Black Cat

You brought me home at twenty-four. Another one of your cats allowed to slowly age within these rooms. You might find me taking a nap on your mother’s bed or skulking around your father’s garage. Slipping through the back door to hide in the greenhouse, trying to avoid getting roped into one of the never-ending tasks at hand. Not out of laziness, but more out of a desire to keep wandering,  poking about, unhindered. Content.

 It’s a comforting thing, knowing I don’t have to leave. That I won’t say the wrong thing, argue the wrong point, or be too loud in the evenings when I’m at my best. That I won’t be tried and banished for simply being.

“Is this yours or mine?” your mother asks, holding up one of the many grey hoodies that seem to multiply across the house. We can never figure it out. We just take turns wearing them, losing them, and rediscovering them until the summer heat sends the whole flock into hibernation. Somewhere along the way, those hoodies stopped belonging to anyone. They just belong to the house, the same way I do now.

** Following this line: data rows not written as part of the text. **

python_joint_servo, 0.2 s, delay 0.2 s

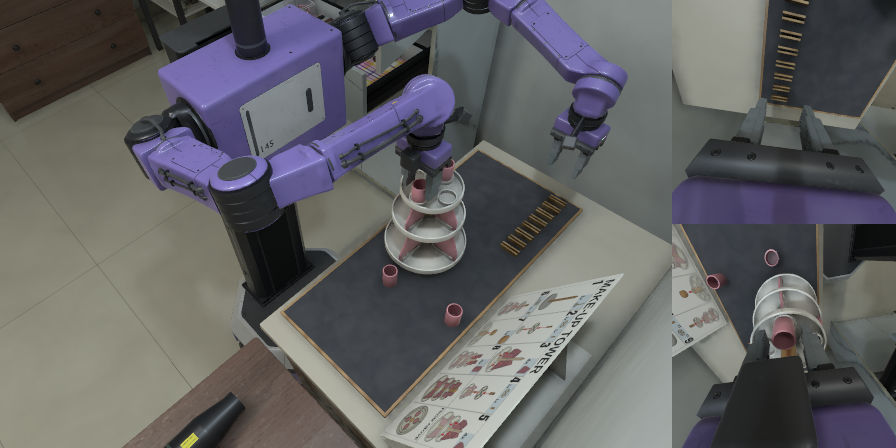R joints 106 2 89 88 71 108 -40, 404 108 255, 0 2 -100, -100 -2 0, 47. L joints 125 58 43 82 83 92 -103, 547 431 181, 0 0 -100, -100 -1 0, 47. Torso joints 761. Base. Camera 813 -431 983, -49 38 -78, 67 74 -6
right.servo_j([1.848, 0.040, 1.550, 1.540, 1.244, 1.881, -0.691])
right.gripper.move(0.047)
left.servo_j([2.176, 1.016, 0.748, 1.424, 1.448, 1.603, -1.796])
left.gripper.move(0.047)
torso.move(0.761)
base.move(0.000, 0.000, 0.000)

There’s something tender about that. How I’ve eased into the soft corners of this home, fallen into its rhythms without causing too big of a ripple. How my presence blends with the worn wood, the humid air, and the relics of generations now resting in their places on the endless shelves. Another layer in the sediment of this place, one of the familiar shadows moving through the hallways at night, another voice in the long memory of these rooms.

I’ve become a ghost among the ghosts of Appalachia, seeping into the piedmont homestead, haunting quietly until some future owner finally brings out the holy water. Maybe not, maybe this will become another one of those houses hidden in the hills, abandoned with all its content left untouched. We’ll continue fixing things, moving items around, and walking these hallways until the hallways are no more. Until the house is worn down to detritus resting among the pine scrub and the privet.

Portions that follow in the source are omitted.